Javelins and comparable weapons are almost 30 years old at this point, it's not some new emerging threat by any means.
I'm not sure the country of three hundred million guns needs advanced weapons. The President might be heavily secured, but as we saw on Jan 6 it's possible to overrun the security of Congress. Then there are all the various state buildings.

There are a lot of Americans who talk up the "right" to armed resistance against their government. There are also an alarmingly large number of mass shootings in America. It's almost surprising that these rarely overlap and you get people shooting up their school, university, a nightclub, or random people in Las Vegas rather than directed terrorism towards the actual government.

>but as we saw on Jan 6 it's possible to overrun the security of Congress

The Capitol Police, despite being both armed and trained to use their arms, inexplicably did not use their weapons until something like 90 minutes into the riot. The only fatality from the riot, one unarmed protester, was the result.

The Capitol Police is wholly under the control of Congress. Keep that in mind as you read this Time article <https://time.com/5936036/secret-2020-election-campaign/>, which specifically discusses how leftist groups that also had planned protests at the Capitol that day were specifically told to stand down.

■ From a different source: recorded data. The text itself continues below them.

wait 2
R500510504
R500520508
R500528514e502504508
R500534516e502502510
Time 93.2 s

https://en.wikipedia.org/wiki/Congressional_baseball_shootin...

>On June 14, 2017, during a practice session for the annual Congressional Baseball Game for Charity in Alexandria, Virginia, James Hodgkinson shot U.S. House Majority Whip Steve Scalise, U.S. Capitol police officer Crystal Griner, congressional aide Zack Barth, and lobbyist Matt Mika. A ten-minute shootout took place between Hodgkinson and officers from the Capitol and Alexandria Police before officers shot Hodgkinson, who died from his wounds later that day at the George Washington University Hospital.[7][8] Scalise and Mika were taken to nearby hospitals where they underwent surgery.[9]

Hodgkinson was a left-wing political activist[10][11] from Belleville, Illinois, while Scalise was a Republican member of Congress. The Virginia Attorney General concluded Hodgkinson's attack was "an act of terrorism... fueled by rage against Republican legislators".[12] Scalise was the first sitting member of Congress to have been shot since Arizona Representative Gabby Giffords was shot in 2011.[13]

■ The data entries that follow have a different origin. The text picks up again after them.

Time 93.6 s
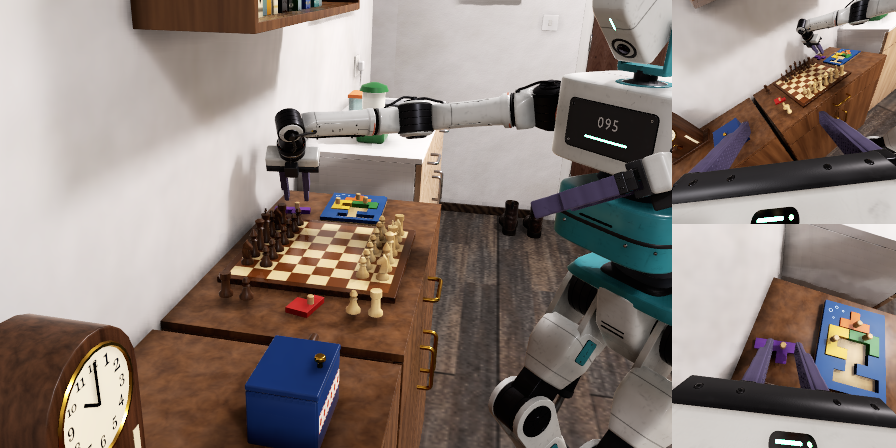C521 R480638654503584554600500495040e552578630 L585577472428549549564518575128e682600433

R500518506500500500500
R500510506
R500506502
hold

In a 2021 report, the FBI classified the shooting as an act of domestic terrorism, and the perpetrator of the shooting as a "domestic violent extremist" with a "personalized violent ideology."

The legality isn't the issue, it's the expected unlawful proliferation of these systems from this conflict that will happen.
> expected

By whom?

> proliferation

Unlike firearms, the critical and expensive part of these weapons is the round, not the launcher. And they're being used up at a huge rate.

What exactly is the worry scenario, that after the war is over the Ukranian state, newly forged in adversity, will immediately lose operational control over its units which will then decide they aren't imminently going to need these weapons for homeland defence, so they can sell them on the black market?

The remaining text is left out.